During his brief stint with the Davis sextet, Bill Evans’s playing reached a new peak, and it continued to evolve in his ensuing trio work. Together with bassist Scott LaFaro and drummer Paul Motian, Evans achieved a degree of interaction and heightened sensitivity rarely heard in the jazz world, and created a body of work that would prove to be vastly influential during the coming decades. Only twenty-three years old at the time he joined Evans, LaFaro had already performed on both coasts with musicians as diverse as Sonny Rollins, Chet Baker, Thelonious Monk, and Benny Goodman. But with the Evans trio, LaFaro took far greater chances, departing markedly from traditional walking lines, instead offering countermelodies and guitar-like phrases. His sense of time was freer, less tied to the ground beat, than any jazz bassist had previously attempted. In this regard, he was ably assisted by drummer Motian, whose subtle percussion work—especially his brush and cymbal playing— added color and texture to the music as much as it did rhythmic drive. For this band, the underlying pulse was implied rather than stated. Evans referred to this approach as the “internalized beat.” It is not going too far to see this short-lived trio as redefining the nature of the jazz rhythm section. Almost all the great piano-bass-drums units of later years—perhaps most notably the exceptional Herbie Hancock–Ron Carter–Tony Williams combination that powered Miles’s mid-1960s band—would, in some measure, draw on the innovations of this seminal trio.

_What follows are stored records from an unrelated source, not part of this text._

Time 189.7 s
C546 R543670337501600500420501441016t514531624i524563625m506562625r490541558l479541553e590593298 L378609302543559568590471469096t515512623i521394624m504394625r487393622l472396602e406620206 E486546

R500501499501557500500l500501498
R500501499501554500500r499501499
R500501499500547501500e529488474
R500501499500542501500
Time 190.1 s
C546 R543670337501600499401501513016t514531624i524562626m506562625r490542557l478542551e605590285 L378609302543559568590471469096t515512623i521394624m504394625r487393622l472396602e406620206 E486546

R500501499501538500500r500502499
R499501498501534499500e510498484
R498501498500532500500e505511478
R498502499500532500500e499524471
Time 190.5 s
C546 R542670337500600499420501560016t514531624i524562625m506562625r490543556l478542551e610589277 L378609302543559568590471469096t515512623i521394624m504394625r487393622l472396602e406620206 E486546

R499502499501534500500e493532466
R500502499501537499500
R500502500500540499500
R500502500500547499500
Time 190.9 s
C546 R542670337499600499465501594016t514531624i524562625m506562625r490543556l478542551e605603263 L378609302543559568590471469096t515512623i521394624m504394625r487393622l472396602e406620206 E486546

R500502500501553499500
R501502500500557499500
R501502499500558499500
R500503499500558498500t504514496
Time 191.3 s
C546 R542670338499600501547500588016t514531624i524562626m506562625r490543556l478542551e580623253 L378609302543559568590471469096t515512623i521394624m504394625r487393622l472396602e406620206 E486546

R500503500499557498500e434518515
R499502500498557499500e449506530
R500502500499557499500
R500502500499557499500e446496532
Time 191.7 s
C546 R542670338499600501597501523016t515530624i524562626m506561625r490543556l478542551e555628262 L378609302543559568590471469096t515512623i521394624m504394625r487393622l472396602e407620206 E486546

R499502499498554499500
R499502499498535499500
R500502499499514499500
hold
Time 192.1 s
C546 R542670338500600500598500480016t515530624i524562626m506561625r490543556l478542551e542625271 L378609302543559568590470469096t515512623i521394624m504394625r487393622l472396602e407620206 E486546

Studio recordings from December 1959 and February 1961 showcased the band’s progress in breaking free from bop-era clichés in an attempt to create a more purified style of trio music. The trio’s follow-up recording—which would also prove to be its last—finds these hints of greatness coalescing into a full-fledged mastery. On June 25, 1961, Evans’s record company taped the trio’s performance at New York’s Village Vanguard. The two dozen selections recorded that day achieve a telepathic level of group interplay, one in which the line between soloist and accompanist— isolated and distinct in the swing and bop idioms—often blurs and at times totally disappears. The piano work, the bass line, the percussion part weave together in a marvelous, continuous conversation. Such a description might make it seem that the music is busy, filled with content. Nothing could be further from the truth. The marvel was how this music could say so much while leaving so much unsaid. One would struggle to find a jazz recording from the day with a slower tempo than “My Foolish Heart,” yet the performance never lags; indeed, it could serve as a textbook case in how to use space and silence to accentuate the forward momentum of jazz music. Other tracks are equally exemplary: the intimate dialogue between the bass and piano on “Some Other Time”; the shimmering percussion work on “My Man’s Gone Now,” supporting Evans’s poignant solo; the probing across-the-bar-lines phrasing on “Gloria’s Step” and “All of You”; the pristine beauty of “Waltz for Debby” and “Alice in Wonderland”; the avant-garde deconstruction of “Milestones.” A band might rightly be willing to rest its reputation on the basis of a single day’s worth of work when it was a day such as the one the Evans trio enjoyed at the Village Vanguard; alas, as it turned out, that would perforce be the case. Eleven days later, LaFaro died in a car accident. He was only twenty-five years old.